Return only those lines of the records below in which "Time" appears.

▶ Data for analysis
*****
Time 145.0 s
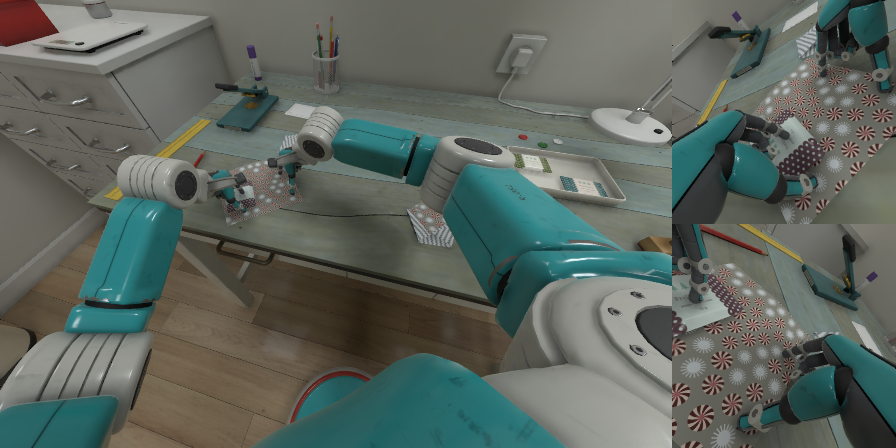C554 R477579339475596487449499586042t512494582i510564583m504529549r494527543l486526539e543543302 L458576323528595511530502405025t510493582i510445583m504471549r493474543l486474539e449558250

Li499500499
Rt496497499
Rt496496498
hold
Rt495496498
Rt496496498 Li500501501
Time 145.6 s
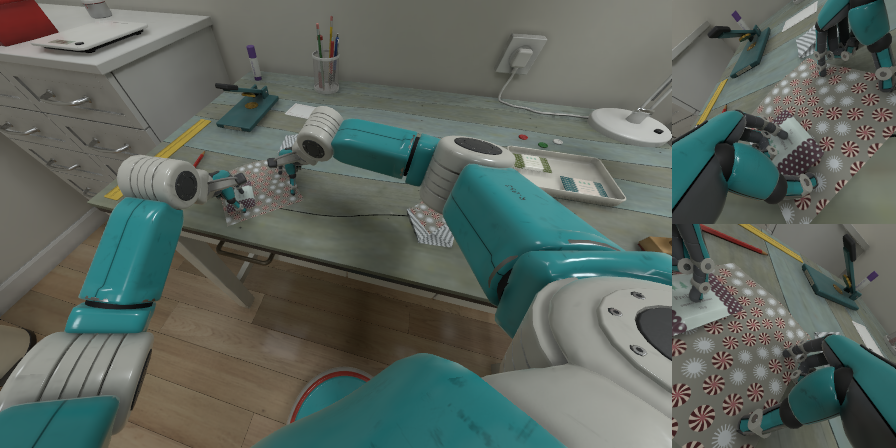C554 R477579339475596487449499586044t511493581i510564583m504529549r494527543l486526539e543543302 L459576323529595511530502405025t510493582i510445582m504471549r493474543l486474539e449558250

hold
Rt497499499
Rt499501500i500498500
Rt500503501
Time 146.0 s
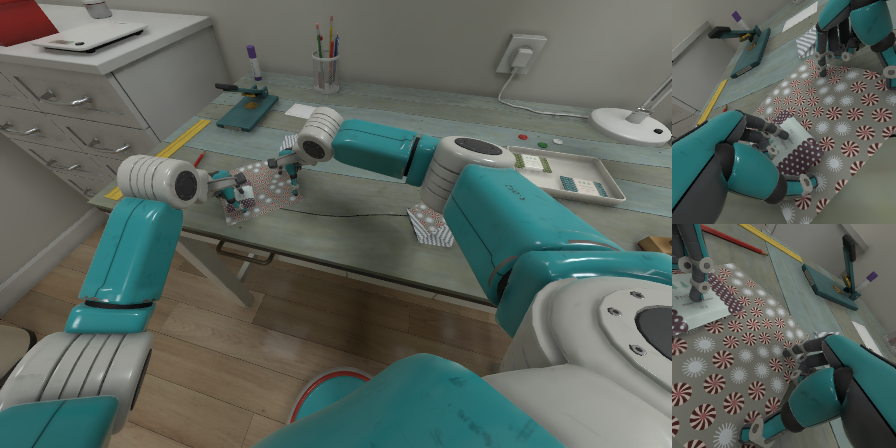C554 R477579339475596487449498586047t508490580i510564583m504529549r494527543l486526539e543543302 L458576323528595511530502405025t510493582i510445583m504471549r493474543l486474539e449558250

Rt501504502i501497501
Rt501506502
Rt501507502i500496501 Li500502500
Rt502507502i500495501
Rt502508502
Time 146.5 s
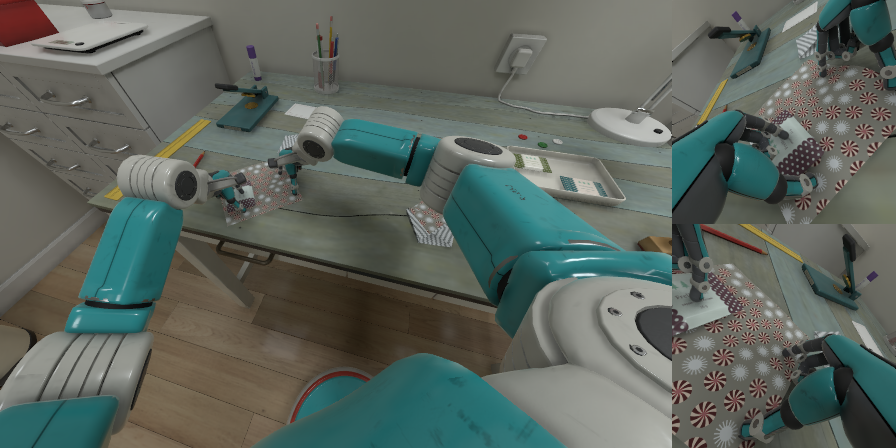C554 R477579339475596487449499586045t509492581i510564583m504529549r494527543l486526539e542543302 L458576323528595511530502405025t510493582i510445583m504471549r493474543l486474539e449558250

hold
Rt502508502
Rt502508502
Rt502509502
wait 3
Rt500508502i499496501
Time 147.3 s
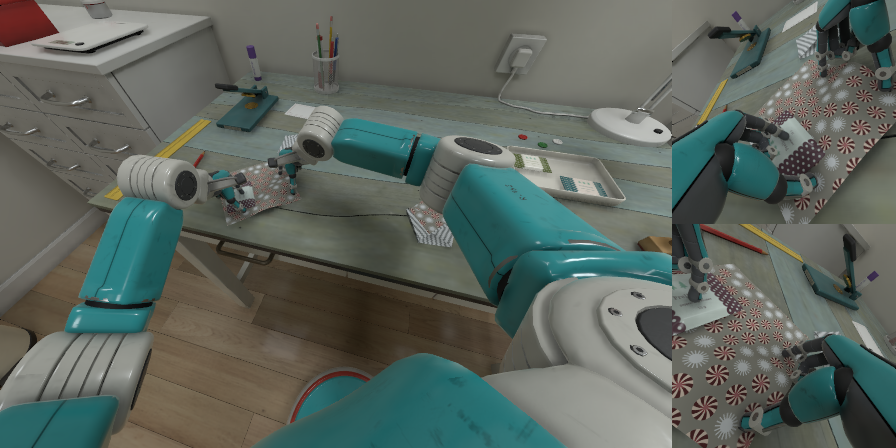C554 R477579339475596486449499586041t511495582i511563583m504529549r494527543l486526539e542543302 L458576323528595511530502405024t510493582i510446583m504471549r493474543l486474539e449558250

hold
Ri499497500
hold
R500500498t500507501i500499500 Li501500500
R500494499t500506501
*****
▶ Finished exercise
Time 145.0 s
Time 145.6 s
Time 146.0 s
Time 146.5 s
Time 147.3 s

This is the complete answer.